1 field cucumber, peeled and sliced
1 cup sliced celery
1 can chickpeas, drained and rinsed
3 carrots, peeled and shredded
1/4 cup raisins
1 cup chopped fresh mint
2 Tbsp extra virgin olive oil
3 Tbsp white wine vinegar

DIRECTIONS

Place the cucumber, celery, chickpeas, carrots, raisins, and mint in a large bowl, and toss with the olive oil and white wine vinegar to coat. Serve immediately

Thursday, April 8, 2010

Sundried Tomato Pasta Sauce

INGREDIENTS

1/4 cup oil from the jar of sundried tomatoes
4 Tbsp unsalted butter
1 yellow onion, chopped
3 ribs celery, minced
3 carrots, peeled and minced
3 cloves garlic, minced
2 cans (798 mL) crushed tomatoes, undrained
3/4 cup chopped sundried tomatoes
1 cup dry white wine
Sea salt and freshly ground pepper, to taste
1 Tbsp fresh basil, finely chopped (or 1 tsp dried basil)

DIRECTIONS

Heat the oil and butter in a large saucepan over medium-high heat. Add the onion, celery, carrots, and garlic and saute for 15 minutes.

Stir in the canned tomatoes, sundried tomatoes, wine, and salt and pepper to taste. Add dried basil now if using; if using fresh, add for last ten minutes of cooking time. Simmer uncovered for 1 hour, stirring occasionally.

Transfer the sauce to a food processor fitted with a steel blade and process with repeated pulses until blended but not smooth. Tiny chunks should still remain. Serve the sauce over a hearty pasta such as penne with freshly grated Parmesan cheese.

Yield: 6 to 8 portions.

Thursday, February 25, 2010

Cream of Celery Soup

INGREDIENTS

1 Tbsp butter
1 cup or more chopped celery with leaves
1/3 cup sliced onion
2 cups vegetable broth
2 cups milk or cream
1 1/2 Tbsp cornstarch
2 Tbsp chopped parsley (optional)

DIRECTIONS

Melt the butter. Add the celery and onion. Saute for 2 minutes.

Pour in the broth and simmer for 10 minutes. Add 1 1/2 cups milk and bring to a boil.

Dissolve the cornstarch in 1/2 cup milk. Stir gradually into the hot soup. Bring to the boiling point. Stir and cook for 1 minute.

If you want a smooth soup, whizz it in a blender or use a hand blender.

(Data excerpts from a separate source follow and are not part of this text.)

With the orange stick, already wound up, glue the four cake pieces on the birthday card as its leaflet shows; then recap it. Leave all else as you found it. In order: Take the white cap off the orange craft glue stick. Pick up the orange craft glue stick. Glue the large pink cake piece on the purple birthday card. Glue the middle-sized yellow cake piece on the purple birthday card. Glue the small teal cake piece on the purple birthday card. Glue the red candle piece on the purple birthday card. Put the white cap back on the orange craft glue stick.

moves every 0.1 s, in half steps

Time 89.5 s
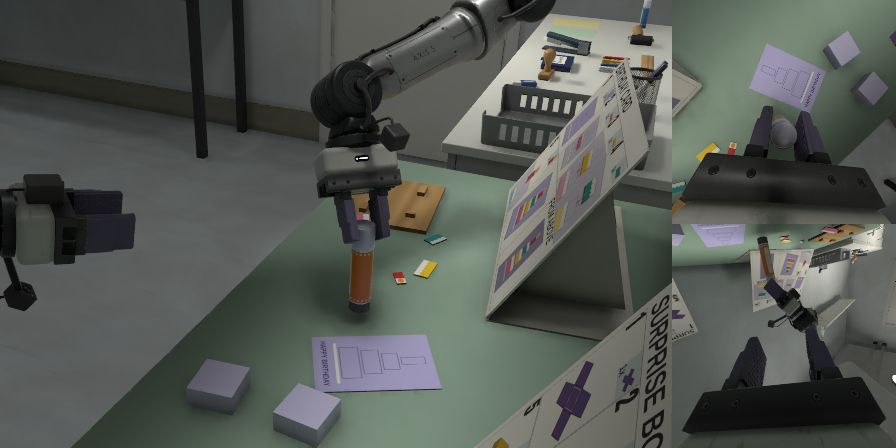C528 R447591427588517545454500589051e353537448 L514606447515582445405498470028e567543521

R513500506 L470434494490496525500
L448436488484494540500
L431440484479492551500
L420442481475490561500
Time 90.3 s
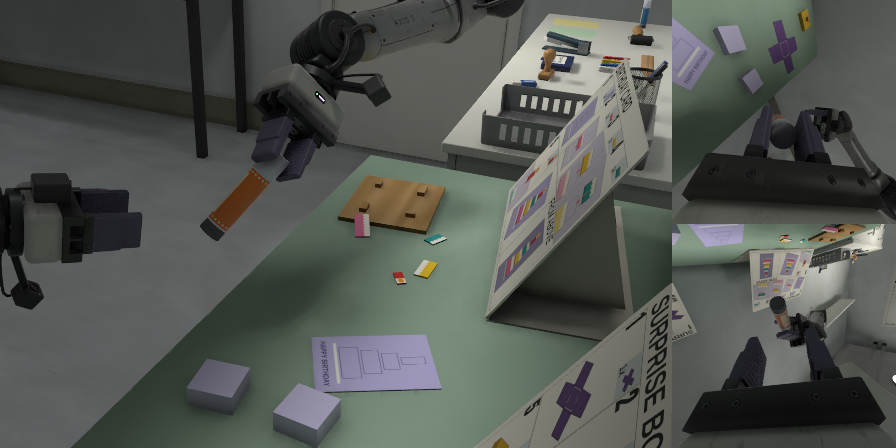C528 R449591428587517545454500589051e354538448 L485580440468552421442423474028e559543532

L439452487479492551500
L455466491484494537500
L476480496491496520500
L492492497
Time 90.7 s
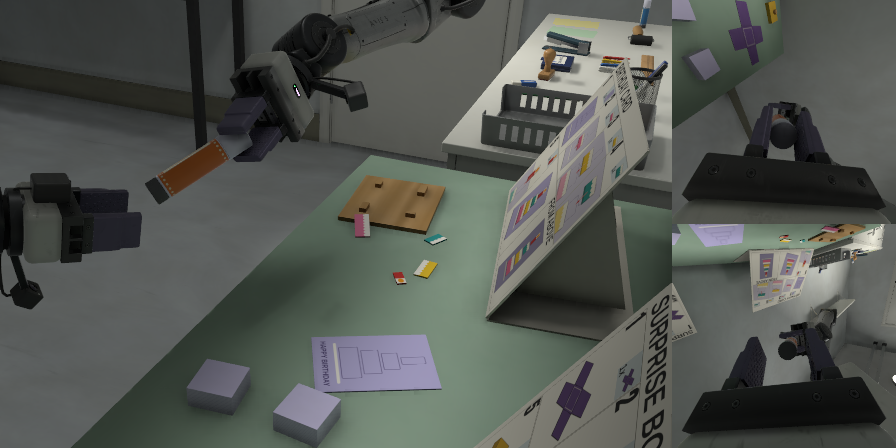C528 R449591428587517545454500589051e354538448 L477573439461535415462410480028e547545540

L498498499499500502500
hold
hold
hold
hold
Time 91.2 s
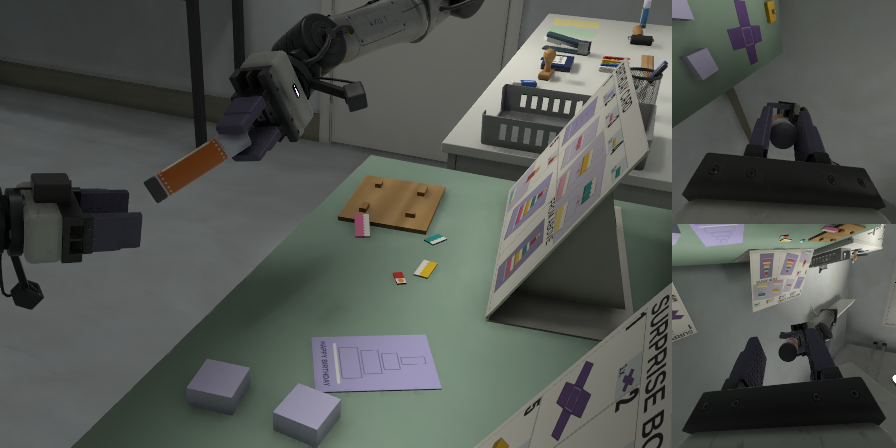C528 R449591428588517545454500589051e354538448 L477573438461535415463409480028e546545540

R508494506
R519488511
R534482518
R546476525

Serve garnished with a bit of chopped parsley.

Makes 4 cups.

Thursday, September 24, 2009

Borscht

INGREDIENTS

1 Tbsp butter
1 Tbsp extra virgin olive oil
1/2 medium onion, chopped fine
2 stalks celery, diced small
1 cups shredded green cabbage
3 carrots, peeled and chopped small
3 large beets, peeled and shredded or diced medium
Other vegetables (such as potatoes, beans, corn, turnip, parsnip) if desired, diced
1/4 cup tomato paste
6 cups vegetable broth
2 bay leaves, whole
Sea salt and black pepper to taste
Sour cream

DIRECTIONS

Heat the butter and oil in a large pan over medium heat. Add onions and celery, and cook for 5 minutes until tender.

Add the cabbage, carrots, beets, other vegetables if using, tomato paste, vegetable broth, and bay leaves. Cover pot and cook on very low heat for between 60-90 minutes or until vegetables are tender.

Remove bay leaves. Season with salt and pepper to taste.

Ladle hot borscht into bowls and top with a heaping spoon of sour cream. Serve with crusty bread.

Serves 8.

Thursday, January 29, 2009

Creamy Celery Bisque

INGREDIENTS

1 Tbsp butter
3/4 cup diced onion
3/4 cup diced celery
1/2 cup diced carrot
1/2 tsp dried thyme
5 Tbsp white rice
4 cups vegetable broth
1/8 tsp sea salt
1/8 tsp black pepper
1/2 cup cream

DIRECTIONS

Melt butter in medium saucepan over medium high heat. Add onion, celery, and carrot; cook without browning, stirring constantly, 4 minutes or until vegetables are tender. Add thyme and rice; cook 1 minute more.

Add broth to saucepan; reduce heat to medium. Cook 15 minutes or until rice is very tender. Season with salt and pepper. Purée mixture in blender with cream; serve immediately.

Make-ahead tip: Recipe can be made 24 hours ahead and refrigerated. When ready to serve, heat in medium saucepan over medium heat for 5 minutes.

Serving tips: Serve with a garnish of croutons, additional diced celery, or a sprinkling of minced herbs.